KZMY
- Bozeman, Montana; United States;
- Broadcast area: Bozeman, Montana Helena, Montana
- Frequency: 103.5 MHz
- Branding: My 103.5

Programming
- Format: Hot adult contemporary
- Affiliations: Compass Media Networks Premiere Networks

Ownership
- Owner: Townsquare Media; (Townsquare License, LLC);
- Sister stations: KISN, KMMS, KMMS-FM, KPRK, KXLB

History
- First air date: 2004
- Call sign meaning: "Bozeman's My" (branding)

Technical information
- Licensing authority: FCC
- Facility ID: 72722
- Class: C1
- ERP: 100,000 watts
- HAAT: 289 meters (949 feet)
- Transmitter coordinates: 45°57′25″N 111°22′11″W﻿ / ﻿45.95694°N 111.36972°W

Links
- Public license information: Public file; LMS;
- Webcast: Listen Live
- Website: my1035.com

= KZMY =

KZMY (103.5 FM, "My 103.5") is a radio station licensed to serve Bozeman, Montana. The station is owned by Townsquare Media, licensed to Townsquare License, LLC. It airs a hot adult contemporary music format.

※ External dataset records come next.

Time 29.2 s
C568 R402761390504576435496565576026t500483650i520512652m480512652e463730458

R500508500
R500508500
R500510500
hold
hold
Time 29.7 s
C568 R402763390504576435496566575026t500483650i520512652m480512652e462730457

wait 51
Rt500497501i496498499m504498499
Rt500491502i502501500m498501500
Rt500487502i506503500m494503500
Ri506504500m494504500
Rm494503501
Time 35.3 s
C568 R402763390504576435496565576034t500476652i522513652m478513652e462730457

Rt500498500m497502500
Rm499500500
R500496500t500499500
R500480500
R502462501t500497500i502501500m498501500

All Townsquare Media Bozeman studios are located at 125 West Mendenhall Street, downtown Bozeman. KXLB, KMMS-FM, KZMY, and KISN all share a transmitter site on Green Mountain, east of Bozeman.

The station was assigned the KZMY call letters by the Federal Communications Commission on June 20, 2002.

==Ownership==
In February 2008, Colorado-based GAPWEST Broadcasting completed the acquisition of 57 radio stations in 13 markets in the Pacific Northwest-Rocky Mountain region from Clear Channel Communications. The deal, valued at a reported $74 million, included six Bozeman stations, seven in Missoula and five in Billings. Other stations in the deal are located in Shelby, Montana, and in Casper and Cheyenne, Wyoming, plus Pocatello and Twin Falls, Idaho, and Yakima, Washington. GapWest was folded into Townsquare Media on August 13, 2010.